Did they come up with an architecture which can route around any defect? Probably not. Now, granted, 90% of their chip is probably dedicated to compute, but I'd bet there's some management infrastructure where they absolutely cannot tolerate a defect.

1 more reply

Accujack6y ago

>which does somewhat beg for a picture as just raises more questions.

There's a picture in the article.

>Why would they make a chip this big

Did you read the article?

>this article mentions TSMC. Another article I read that they used a 16nm node

Yes, 16nm/TSMC.

Zenst6y ago

> There's a picture in the article.

Yes - hardly helpful ones as you get a picture of a wafer and a box, not breakdown beyond that - hence had look and found other articles with much more detail upon this that answers the questions I raised in relation to the lack of pictures - like the cooling aspect in which you snipped my quote and removed that lovely thing we call context.

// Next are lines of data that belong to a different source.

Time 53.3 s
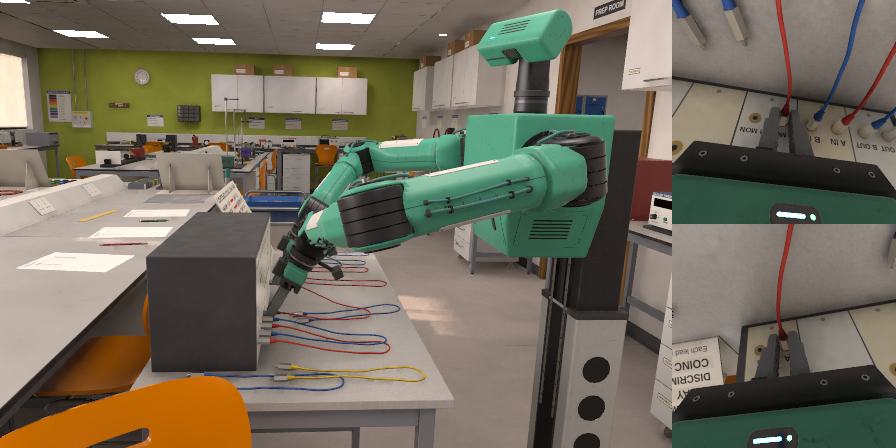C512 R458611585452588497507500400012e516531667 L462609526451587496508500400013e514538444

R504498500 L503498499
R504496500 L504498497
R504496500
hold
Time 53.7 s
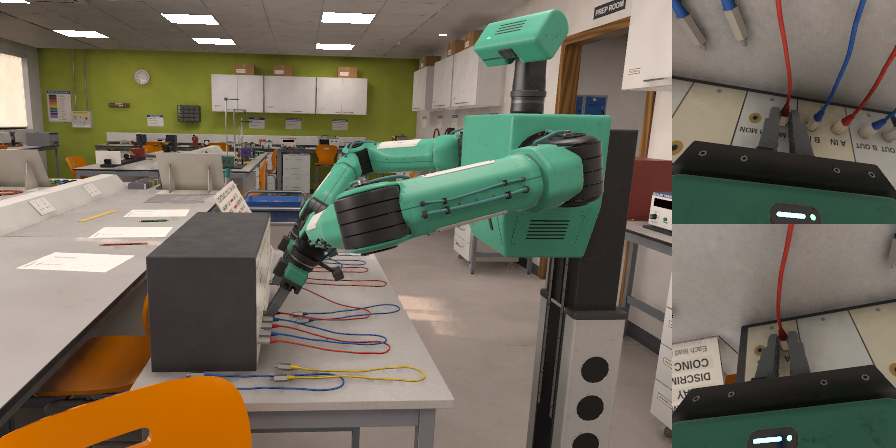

>Did you read the article?

Yes and had you read what I said you would see that the article does not answer the aspects I was asking - see what you did there.

>Yes, 16nm/TSMC

Yes - I found that in another article - which I also linked, you're welcome.

gimmeThaBeet6y ago

I'm really curious about the benefits of their implementation. It's far beyond my grasp to make any serious criticisms and I don't really want to doubt them, it just seems a pretty radical departure from even the direction of innovation.

The way they paint it sounds like they're putting in redundant cores to account for failure of what seems like what I would call the 'first line' cores, i.e. there's cores that are only used if some primary ones aren't working?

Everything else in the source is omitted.